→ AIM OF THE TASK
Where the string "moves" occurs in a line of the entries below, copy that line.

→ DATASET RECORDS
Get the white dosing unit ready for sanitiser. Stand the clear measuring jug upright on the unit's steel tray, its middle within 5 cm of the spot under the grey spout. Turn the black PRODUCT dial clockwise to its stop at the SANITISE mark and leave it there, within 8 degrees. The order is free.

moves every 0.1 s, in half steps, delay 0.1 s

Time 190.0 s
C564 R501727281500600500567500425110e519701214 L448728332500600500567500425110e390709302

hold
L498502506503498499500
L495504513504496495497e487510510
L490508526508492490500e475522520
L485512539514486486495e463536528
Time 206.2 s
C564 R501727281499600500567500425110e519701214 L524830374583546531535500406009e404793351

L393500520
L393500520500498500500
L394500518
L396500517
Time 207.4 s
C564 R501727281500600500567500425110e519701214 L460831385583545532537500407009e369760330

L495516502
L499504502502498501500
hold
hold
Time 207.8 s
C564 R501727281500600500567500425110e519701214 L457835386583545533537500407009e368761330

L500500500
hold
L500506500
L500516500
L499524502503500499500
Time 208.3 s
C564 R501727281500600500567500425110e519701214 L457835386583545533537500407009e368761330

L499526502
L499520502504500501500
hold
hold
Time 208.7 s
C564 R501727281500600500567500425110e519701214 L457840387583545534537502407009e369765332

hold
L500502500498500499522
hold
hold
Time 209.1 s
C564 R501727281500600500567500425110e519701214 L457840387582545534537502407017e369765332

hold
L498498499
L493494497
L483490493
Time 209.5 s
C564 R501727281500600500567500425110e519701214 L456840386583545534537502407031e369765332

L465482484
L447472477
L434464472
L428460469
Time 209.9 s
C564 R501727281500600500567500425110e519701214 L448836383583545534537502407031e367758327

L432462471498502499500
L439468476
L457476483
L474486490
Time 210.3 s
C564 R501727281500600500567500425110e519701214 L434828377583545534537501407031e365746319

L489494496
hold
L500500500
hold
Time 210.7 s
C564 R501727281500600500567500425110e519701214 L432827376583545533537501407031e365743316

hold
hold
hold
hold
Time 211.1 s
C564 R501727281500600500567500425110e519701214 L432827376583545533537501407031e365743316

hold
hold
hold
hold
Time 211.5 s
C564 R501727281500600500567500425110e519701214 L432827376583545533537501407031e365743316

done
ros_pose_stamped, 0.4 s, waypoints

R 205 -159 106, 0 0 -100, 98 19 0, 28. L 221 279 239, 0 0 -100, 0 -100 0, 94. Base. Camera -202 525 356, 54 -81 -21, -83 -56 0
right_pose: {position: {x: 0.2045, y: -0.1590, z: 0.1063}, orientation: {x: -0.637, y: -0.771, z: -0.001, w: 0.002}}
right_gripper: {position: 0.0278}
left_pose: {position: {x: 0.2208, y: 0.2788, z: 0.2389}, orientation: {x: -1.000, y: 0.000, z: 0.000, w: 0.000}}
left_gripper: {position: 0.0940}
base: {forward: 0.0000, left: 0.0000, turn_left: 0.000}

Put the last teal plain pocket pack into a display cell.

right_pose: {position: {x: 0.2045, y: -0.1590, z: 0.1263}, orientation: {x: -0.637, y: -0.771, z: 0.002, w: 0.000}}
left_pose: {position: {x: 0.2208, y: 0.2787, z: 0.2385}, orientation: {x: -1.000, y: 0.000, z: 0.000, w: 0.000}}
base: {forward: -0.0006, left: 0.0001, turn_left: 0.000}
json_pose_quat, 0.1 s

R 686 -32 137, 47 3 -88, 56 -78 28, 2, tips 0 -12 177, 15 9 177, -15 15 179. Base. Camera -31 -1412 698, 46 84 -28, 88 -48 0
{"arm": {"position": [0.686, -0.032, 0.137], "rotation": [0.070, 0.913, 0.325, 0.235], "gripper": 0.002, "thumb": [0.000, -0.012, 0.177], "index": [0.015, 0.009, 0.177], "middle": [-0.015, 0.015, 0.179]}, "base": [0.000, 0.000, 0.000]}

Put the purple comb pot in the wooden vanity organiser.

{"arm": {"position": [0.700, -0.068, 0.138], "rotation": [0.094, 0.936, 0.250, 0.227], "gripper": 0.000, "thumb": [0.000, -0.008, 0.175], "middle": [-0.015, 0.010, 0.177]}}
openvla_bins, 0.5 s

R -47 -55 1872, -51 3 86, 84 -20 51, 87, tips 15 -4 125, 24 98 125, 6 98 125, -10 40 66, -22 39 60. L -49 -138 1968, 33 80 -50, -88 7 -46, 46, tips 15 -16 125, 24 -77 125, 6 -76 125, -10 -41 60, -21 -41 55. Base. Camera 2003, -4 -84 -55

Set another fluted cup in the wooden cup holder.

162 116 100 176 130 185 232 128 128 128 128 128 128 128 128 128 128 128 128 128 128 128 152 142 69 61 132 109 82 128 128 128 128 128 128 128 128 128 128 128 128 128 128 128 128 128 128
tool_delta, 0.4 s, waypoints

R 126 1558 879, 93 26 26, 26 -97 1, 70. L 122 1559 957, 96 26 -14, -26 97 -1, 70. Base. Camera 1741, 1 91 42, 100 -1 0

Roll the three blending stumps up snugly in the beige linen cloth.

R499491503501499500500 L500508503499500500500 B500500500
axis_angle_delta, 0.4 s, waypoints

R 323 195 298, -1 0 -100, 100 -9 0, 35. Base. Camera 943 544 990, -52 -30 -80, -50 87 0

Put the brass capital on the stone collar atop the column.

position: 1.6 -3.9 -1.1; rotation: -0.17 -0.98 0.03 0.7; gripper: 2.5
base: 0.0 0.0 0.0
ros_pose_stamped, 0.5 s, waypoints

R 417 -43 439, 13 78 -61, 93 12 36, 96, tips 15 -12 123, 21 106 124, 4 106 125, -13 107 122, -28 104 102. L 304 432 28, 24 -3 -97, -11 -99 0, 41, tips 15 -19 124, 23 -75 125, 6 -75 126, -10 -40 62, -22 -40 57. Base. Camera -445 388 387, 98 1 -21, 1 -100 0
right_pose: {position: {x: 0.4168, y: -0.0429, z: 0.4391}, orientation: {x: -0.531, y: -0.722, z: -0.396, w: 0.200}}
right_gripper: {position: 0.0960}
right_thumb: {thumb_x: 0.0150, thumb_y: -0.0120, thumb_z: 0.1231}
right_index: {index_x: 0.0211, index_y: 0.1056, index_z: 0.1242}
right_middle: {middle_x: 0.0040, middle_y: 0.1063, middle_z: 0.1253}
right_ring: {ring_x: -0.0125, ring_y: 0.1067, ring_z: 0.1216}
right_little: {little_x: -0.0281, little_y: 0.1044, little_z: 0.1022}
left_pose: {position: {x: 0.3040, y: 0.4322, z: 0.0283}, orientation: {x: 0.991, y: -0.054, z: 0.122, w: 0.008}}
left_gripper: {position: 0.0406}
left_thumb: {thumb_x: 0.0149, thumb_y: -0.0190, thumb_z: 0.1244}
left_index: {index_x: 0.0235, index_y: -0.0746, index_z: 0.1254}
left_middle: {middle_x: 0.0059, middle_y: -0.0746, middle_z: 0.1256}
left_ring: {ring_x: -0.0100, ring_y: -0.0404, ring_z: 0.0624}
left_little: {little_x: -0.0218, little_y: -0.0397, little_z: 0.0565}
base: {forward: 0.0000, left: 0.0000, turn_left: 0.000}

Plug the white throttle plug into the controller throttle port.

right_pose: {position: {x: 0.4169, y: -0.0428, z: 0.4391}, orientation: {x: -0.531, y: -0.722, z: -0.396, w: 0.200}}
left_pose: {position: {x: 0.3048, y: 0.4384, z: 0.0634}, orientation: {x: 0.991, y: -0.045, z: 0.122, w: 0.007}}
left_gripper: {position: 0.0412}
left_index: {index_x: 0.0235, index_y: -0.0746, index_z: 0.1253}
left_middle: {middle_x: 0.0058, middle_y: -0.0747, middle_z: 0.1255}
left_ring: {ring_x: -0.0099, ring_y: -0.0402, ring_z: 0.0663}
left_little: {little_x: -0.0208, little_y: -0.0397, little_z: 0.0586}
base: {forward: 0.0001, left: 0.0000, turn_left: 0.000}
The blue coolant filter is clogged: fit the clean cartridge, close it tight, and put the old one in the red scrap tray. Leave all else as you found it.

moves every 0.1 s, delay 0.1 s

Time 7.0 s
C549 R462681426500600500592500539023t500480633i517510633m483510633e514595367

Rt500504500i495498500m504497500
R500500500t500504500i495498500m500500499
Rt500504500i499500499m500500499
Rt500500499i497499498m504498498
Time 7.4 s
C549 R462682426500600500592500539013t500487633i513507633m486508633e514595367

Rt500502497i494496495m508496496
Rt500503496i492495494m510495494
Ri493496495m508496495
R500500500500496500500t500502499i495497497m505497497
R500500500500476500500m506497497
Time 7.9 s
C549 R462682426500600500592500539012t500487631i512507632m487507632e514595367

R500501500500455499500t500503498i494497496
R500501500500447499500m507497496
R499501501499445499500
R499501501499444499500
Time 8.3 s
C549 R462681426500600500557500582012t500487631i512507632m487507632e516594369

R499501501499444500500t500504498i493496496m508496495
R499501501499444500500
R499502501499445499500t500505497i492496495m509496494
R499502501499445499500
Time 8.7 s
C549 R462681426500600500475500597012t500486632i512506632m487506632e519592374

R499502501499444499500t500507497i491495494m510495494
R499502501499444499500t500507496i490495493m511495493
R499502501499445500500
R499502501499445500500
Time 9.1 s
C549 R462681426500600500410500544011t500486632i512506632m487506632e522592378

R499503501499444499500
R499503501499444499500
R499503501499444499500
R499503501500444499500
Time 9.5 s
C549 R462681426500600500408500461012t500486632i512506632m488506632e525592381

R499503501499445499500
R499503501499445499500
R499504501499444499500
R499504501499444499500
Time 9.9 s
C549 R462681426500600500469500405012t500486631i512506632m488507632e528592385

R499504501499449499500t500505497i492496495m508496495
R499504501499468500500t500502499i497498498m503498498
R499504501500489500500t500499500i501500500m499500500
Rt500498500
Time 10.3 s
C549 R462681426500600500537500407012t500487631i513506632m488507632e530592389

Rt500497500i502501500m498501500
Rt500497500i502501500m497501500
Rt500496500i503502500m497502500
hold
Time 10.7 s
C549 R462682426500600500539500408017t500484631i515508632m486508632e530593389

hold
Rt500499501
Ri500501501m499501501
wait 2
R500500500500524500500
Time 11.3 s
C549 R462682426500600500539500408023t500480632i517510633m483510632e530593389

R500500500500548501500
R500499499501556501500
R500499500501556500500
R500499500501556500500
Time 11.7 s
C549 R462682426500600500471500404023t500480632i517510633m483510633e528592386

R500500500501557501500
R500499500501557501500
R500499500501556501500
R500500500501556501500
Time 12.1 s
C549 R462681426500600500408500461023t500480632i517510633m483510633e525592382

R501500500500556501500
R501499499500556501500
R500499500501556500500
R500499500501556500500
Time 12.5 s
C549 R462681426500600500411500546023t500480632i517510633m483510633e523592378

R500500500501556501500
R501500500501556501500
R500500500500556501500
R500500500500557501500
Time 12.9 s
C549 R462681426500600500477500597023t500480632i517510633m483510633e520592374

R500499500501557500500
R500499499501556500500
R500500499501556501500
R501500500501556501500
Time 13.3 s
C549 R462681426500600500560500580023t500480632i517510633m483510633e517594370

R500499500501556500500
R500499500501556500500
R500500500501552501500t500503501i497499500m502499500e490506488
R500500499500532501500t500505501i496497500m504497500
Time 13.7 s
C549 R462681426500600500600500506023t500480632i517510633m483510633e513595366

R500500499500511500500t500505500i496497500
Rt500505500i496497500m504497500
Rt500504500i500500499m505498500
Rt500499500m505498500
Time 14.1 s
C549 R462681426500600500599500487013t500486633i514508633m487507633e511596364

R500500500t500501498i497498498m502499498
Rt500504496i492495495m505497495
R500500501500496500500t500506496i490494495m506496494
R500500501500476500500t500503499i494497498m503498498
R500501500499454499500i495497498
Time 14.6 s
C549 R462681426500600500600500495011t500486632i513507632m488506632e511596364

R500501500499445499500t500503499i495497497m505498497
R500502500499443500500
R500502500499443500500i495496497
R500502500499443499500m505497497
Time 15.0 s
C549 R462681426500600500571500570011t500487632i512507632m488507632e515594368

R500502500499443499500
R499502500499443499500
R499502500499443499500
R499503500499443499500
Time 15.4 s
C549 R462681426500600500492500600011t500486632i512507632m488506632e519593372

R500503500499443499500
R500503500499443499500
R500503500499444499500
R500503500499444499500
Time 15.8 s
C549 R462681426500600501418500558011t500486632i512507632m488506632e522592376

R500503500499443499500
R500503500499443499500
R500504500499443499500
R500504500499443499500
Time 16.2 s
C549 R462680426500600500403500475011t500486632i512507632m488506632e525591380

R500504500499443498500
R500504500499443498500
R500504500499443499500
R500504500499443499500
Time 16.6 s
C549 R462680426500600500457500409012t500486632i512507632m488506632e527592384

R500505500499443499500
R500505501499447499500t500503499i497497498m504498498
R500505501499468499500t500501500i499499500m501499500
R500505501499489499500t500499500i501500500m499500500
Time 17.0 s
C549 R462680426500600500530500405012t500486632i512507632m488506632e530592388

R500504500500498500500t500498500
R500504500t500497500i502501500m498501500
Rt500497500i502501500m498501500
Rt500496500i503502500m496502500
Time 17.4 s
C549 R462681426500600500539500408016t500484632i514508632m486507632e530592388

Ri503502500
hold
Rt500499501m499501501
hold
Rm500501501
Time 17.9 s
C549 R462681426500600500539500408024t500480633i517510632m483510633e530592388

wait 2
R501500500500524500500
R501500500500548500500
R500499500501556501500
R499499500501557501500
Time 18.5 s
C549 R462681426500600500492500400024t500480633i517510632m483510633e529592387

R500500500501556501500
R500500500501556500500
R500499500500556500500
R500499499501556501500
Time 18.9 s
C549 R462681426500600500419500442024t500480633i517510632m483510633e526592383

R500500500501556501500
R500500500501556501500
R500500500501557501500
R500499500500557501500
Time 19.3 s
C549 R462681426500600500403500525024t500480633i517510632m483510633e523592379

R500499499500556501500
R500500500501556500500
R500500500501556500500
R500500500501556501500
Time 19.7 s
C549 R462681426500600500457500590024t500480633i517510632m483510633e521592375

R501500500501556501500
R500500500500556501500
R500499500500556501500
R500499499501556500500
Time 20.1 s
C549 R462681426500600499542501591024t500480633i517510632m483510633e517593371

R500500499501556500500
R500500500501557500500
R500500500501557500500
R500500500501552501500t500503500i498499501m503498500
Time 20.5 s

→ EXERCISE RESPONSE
moves every 0.1 s, in half steps, delay 0.1 s
moves every 0.1 s, delay 0.1 s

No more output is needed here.